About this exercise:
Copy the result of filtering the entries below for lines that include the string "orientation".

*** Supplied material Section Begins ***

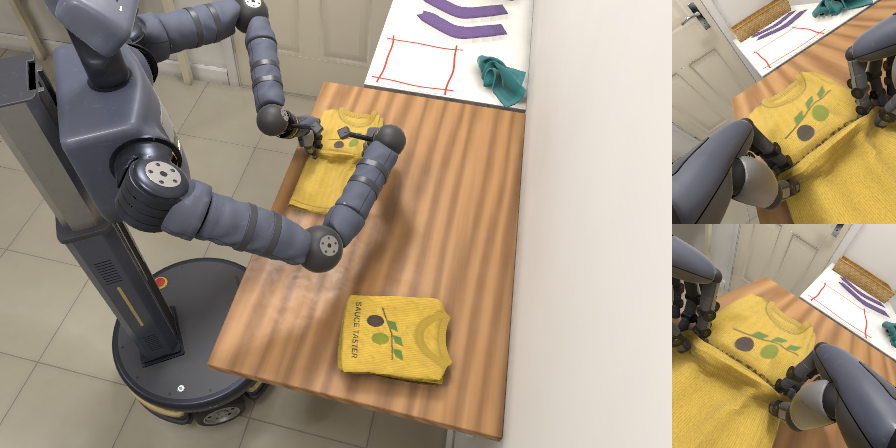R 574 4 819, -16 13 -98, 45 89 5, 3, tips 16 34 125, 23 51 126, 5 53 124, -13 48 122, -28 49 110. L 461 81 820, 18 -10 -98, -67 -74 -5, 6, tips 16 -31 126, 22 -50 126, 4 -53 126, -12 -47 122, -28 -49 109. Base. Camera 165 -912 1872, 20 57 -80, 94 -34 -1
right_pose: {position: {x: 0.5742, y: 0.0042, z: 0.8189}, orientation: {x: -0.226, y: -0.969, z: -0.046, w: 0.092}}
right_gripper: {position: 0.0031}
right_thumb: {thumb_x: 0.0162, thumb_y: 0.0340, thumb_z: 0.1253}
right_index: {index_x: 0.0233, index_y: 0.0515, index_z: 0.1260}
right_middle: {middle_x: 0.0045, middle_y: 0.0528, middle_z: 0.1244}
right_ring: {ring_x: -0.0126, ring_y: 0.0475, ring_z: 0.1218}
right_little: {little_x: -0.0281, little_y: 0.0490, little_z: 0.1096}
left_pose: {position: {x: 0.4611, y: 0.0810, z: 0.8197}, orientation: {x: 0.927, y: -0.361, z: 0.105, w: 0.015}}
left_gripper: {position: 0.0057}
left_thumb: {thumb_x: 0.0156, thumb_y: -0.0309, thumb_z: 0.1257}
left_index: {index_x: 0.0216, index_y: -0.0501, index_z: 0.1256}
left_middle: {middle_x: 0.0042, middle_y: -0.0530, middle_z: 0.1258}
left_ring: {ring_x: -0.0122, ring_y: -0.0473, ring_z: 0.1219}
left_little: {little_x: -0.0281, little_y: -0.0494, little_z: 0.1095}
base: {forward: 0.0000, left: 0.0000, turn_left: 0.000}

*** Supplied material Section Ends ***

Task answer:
right_pose: {position: {x: 0.5742, y: 0.0042, z: 0.8189}, orientation: {x: -0.226, y: -0.969, z: -0.046, w: 0.092}}
left_pose: {position: {x: 0.4611, y: 0.0810, z: 0.8197}, orientation: {x: 0.927, y: -0.361, z: 0.105, w: 0.015}}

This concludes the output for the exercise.